Since this was being shown as part of the L.A. Philharmonic's Concrete Frequency program, Nick eventually talked about the music in the film, and more specifically about the person who composed the music. I tell ya, even if this wasn't part of a music event, it would still be worth talking about this cat. The soundtrack to A Clockwork Orange was composed by a 32-year-old from Rhode Island named Walter Carlos. Never heard of 'im? This is the guy who basically pioneered the use of synthesized and electronic music. In the late sixties he put the Moog synthesizer on the map with his album Switched-on Bach, the very first ever album of completely synthesized classical music and which scored Carlos three Grammys. Surely he had a ball with A Clockwork Orange. That opening piece alone was terrific and is repeated throughout the film. I couldn't get enough of it. He also got to do for Beethoven what he did for Bach, whenever Alex de Large in the film pops in, as he calls it, a "little of the Ludwig van." About a year or so after the film, Walter Carlos underwent a sex change operation and became Wendy Carlos. The music didn't stop. She did an album called Switched-on Brandenburgs and contributed to the soundtracks of The Shining and Tron. As a side note, Wendy's got a thing for solar eclipses. If you go to her site (wendycarlos.com), she's got a page chockfull of information and images of solar eclipses she's been documenting since 1963.

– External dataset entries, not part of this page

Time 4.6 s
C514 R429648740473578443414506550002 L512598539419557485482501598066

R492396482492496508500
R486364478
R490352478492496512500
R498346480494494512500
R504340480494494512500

Nick also talked a bit about Stanley's background and character. Born in New York, he made England his permanent home in his mid thirties, around the time he made Lolita. If you're wondering why A Clockwork Orange is such a "wholly English film," as Nick put it, it's because Stan had already been living in England for about a decade at that point. Stan was very reactionary when picking his projects. In other words, he sort of let them find him. He'd never heard of Anthony Burgess or his novel A Clockwork Orange until a friend passed it along to him. But if you're wondering why Stan only turned out four more films in the 28 years still left to him, it wasn't because he was reactionary or that he fell out of love with movie making. It's because he became ever more obsessive compulsive to the point that directing a film became a chore more daunting and consuming than it already is in general. Before releasing The Shining for instance, Stan literally watched all 800 prints of the final cut. Yes, I mean that literally. Dude sat and watched The Shining 800 times, not because he adored it so much, but because he wanted to make sure the sound was all right. In his perfect world, all theaters would have mono sound. That way, there was no chance of a speaker crapping out and compromising the film's soundtrack. Since that just wasn't realistic, he decided to make sure himself, print by print, that if there were any sound issues, the fault wouldn't lie on his end. Eventually Stan minimized his use of original scores. The more inflamed his OCD became, the greater the chance he wouldn't like whatever original music the composer came up with. So he just started using old songs he knew he liked. That's too bad. It would've been really cool to see what kind of music Wendy Carlos could've come up with for a flick like Eyes Wide Shut.